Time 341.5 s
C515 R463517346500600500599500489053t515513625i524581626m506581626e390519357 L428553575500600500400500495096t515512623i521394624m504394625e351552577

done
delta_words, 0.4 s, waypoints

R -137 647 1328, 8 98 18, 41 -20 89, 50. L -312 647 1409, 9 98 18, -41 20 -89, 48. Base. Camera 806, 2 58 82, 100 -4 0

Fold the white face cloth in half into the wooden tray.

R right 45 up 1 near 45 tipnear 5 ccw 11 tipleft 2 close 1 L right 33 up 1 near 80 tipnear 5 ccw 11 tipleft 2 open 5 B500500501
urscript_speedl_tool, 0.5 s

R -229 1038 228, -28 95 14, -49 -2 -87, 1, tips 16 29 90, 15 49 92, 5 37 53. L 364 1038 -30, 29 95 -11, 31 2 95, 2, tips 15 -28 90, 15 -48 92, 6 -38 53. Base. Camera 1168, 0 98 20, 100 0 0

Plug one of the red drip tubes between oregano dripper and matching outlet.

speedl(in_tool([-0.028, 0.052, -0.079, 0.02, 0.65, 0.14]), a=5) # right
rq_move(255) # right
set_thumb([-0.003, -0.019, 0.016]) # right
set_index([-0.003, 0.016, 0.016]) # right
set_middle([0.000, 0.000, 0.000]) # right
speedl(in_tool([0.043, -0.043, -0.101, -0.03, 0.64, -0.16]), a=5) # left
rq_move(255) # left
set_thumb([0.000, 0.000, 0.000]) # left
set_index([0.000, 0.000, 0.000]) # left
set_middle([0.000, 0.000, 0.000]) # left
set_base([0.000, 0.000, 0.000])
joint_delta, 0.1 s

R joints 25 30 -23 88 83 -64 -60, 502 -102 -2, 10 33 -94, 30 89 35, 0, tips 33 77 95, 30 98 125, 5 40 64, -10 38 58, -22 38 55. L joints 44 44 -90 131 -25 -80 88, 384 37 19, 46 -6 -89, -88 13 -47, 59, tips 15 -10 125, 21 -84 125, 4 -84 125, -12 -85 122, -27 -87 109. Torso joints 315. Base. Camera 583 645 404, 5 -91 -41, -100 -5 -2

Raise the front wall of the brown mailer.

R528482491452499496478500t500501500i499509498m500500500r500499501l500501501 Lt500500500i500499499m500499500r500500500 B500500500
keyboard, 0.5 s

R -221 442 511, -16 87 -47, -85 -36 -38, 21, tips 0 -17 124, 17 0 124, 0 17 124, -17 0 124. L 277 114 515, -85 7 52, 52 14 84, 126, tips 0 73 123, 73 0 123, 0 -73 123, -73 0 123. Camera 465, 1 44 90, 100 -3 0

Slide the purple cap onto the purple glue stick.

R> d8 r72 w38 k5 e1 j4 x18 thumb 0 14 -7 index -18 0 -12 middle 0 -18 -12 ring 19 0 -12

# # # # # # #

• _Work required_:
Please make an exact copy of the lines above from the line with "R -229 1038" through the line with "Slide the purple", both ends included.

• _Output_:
R -229 1038 228, -28 95 14, -49 -2 -87, 1, tips 16 29 90, 15 49 92, 5 37 53. L 364 1038 -30, 29 95 -11, 31 2 95, 2, tips 15 -28 90, 15 -48 92, 6 -38 53. Base. Camera 1168, 0 98 20, 100 0 0

Plug one of the red drip tubes between oregano dripper and matching outlet.

speedl(in_tool([-0.028, 0.052, -0.079, 0.02, 0.65, 0.14]), a=5) # right
rq_move(255) # right
set_thumb([-0.003, -0.019, 0.016]) # right
set_index([-0.003, 0.016, 0.016]) # right
set_middle([0.000, 0.000, 0.000]) # right
speedl(in_tool([0.043, -0.043, -0.101, -0.03, 0.64, -0.16]), a=5) # left
rq_move(255) # left
set_thumb([0.000, 0.000, 0.000]) # left
set_index([0.000, 0.000, 0.000]) # left
set_middle([0.000, 0.000, 0.000]) # left
set_base([0.000, 0.000, 0.000])
joint_delta, 0.1 s

R joints 25 30 -23 88 83 -64 -60, 502 -102 -2, 10 33 -94, 30 89 35, 0, tips 33 77 95, 30 98 125, 5 40 64, -10 38 58, -22 38 55. L joints 44 44 -90 131 -25 -80 88, 384 37 19, 46 -6 -89, -88 13 -47, 59, tips 15 -10 125, 21 -84 125, 4 -84 125, -12 -85 122, -27 -87 109. Torso joints 315. Base. Camera 583 645 404, 5 -91 -41, -100 -5 -2

Raise the front wall of the brown mailer.

R528482491452499496478500t500501500i499509498m500500500r500499501l500501501 Lt500500500i500499499m500499500r500500500 B500500500
keyboard, 0.5 s

R -221 442 511, -16 87 -47, -85 -36 -38, 21, tips 0 -17 124, 17 0 124, 0 17 124, -17 0 124. L 277 114 515, -85 7 52, 52 14 84, 126, tips 0 73 123, 73 0 123, 0 -73 123, -73 0 123. Camera 465, 1 44 90, 100 -3 0

Slide the purple cap onto the purple glue stick.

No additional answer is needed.